By further abstraction, it is thus possible for any developer to build an automatically scaling environment completely without administration knowledge. Google Container Engine is based on Kubernetes, simply creates a load balancer and a container cluster. To pass Kubernetes the scaling of the cluster is simply activated autoscaling, as well as min/max number of containers configured. Kubernetes then takes over the automatic starting and stopping of containers based on, for example, the CPU utilization of the containers. The zero-downtime deployment is also abstracted by Kubernetes, where one container after the other is updated to the new image during an update.
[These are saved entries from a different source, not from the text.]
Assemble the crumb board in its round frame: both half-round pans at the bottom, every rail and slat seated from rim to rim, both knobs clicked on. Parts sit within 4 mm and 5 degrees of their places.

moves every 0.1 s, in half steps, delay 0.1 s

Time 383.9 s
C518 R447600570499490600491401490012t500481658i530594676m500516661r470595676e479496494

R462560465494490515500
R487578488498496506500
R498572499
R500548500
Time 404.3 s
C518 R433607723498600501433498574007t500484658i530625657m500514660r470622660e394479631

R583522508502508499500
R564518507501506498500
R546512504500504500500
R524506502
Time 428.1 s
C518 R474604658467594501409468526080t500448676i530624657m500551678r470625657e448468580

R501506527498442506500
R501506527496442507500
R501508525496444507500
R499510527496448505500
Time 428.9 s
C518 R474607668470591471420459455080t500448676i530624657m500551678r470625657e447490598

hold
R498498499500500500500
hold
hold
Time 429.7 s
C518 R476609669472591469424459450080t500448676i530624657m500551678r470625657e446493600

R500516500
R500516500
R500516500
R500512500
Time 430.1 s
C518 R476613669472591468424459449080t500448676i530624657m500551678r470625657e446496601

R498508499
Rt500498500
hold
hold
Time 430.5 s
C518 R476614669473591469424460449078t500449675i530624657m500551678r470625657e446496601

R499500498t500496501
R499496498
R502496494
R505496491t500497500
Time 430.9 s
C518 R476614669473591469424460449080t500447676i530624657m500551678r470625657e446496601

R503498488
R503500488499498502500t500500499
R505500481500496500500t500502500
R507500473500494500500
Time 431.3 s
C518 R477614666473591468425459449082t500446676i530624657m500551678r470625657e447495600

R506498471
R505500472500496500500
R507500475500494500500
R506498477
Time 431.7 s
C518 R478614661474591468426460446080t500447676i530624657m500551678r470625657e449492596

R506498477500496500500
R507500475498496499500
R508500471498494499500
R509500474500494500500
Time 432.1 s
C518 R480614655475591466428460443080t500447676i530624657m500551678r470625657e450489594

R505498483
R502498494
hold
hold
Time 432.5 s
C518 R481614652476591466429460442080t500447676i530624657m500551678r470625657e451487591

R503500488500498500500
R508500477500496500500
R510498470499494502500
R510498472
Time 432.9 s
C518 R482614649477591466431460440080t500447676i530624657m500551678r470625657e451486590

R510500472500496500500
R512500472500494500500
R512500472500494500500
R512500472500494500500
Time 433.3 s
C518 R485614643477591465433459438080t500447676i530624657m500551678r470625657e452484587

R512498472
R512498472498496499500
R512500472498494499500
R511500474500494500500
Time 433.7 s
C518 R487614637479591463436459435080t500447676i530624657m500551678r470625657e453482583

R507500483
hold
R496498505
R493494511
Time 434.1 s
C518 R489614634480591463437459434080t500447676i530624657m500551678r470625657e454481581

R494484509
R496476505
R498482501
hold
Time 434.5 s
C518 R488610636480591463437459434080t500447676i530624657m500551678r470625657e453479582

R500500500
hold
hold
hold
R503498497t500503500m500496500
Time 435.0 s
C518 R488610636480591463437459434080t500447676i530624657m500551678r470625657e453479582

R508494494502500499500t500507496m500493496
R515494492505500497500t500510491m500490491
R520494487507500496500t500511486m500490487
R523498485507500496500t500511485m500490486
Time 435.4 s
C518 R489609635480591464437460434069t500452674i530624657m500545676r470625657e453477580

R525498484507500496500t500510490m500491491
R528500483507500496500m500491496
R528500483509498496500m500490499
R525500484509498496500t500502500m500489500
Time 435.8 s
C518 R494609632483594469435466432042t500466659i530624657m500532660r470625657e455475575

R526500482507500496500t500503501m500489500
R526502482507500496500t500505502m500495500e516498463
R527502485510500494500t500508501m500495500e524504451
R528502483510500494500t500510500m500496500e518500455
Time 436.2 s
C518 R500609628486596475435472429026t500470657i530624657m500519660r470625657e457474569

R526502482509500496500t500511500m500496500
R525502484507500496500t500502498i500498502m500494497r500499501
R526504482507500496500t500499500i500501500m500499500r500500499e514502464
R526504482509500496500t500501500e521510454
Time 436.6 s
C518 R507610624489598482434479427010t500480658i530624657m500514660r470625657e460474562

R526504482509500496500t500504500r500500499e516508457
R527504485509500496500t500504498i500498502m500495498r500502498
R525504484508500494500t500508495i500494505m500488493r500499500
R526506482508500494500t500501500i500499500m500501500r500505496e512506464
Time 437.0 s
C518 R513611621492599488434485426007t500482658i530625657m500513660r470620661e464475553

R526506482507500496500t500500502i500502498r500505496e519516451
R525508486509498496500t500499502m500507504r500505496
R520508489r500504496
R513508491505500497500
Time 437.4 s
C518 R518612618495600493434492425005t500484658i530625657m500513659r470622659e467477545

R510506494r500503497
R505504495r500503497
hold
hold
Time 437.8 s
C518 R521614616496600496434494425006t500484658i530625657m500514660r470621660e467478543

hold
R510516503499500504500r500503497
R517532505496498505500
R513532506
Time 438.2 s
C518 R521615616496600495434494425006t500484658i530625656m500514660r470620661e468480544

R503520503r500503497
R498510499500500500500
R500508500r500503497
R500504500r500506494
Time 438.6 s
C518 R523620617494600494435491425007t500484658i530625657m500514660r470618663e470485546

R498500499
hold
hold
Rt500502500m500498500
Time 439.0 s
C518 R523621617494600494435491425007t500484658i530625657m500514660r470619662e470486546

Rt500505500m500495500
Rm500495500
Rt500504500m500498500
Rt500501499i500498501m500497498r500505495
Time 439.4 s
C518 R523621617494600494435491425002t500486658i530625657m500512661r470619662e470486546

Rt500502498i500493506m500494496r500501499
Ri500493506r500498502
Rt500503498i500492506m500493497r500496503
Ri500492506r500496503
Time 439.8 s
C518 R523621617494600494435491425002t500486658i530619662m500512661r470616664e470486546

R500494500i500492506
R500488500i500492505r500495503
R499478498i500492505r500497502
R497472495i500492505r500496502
To save on server costs, several systems are installed on a server and distributed to different folders. In a new software release of the systems, an employee renews the respective versions of the systems manually on the server. If a so-called exploit, i.e. a security vulnerability, is published and thus third parties get access to the file system of the server, then security of all customers on the same server is no longer guaranteed and 100% security of the systems can not be guaranteed. At this point, it is advisable to outsource the systems on the servers in Docker Container to keep all systems clean and secure. The Docker containers encapsulate the systems in such a way that it is not possible to access the executing server and services from a container. In addition, it is possible to limit customers’ resources so that one customer’s congestion does not affect the other customers.
Docker containers use the kernel namespace features and start each container in its own namespace. As a result, a container can neither see nor change another’s processes. Each container receives its own network stack, and can only communicate with other containers if configured accordingly. Another core security feature is Control Groups, which allows you to limit available resources such as CPU, memory and disk I/O per container. Against encroachments under different containers Docker is as well protected as virtual machines – only kernel exploits could make an outbreak here. However, by far the greatest threat comes from services on the host system, since from there via the Docker daemon access to all containers. It is therefore advisable to operate only the Docker Daemon and an SSH server on the host system and to move all other services into containers.
Conclusion on Part II of Analysis of Docker in DevOps
In this article, we had a revision on different types on requirements. However, it is not the end of requirements. There are matters like Employee Onboarding, Platform independence, Logging, Configuration Management and so on. In the next and final part of this series, we will discuss those matters, briefly discuss using Docker and draw a conclusion.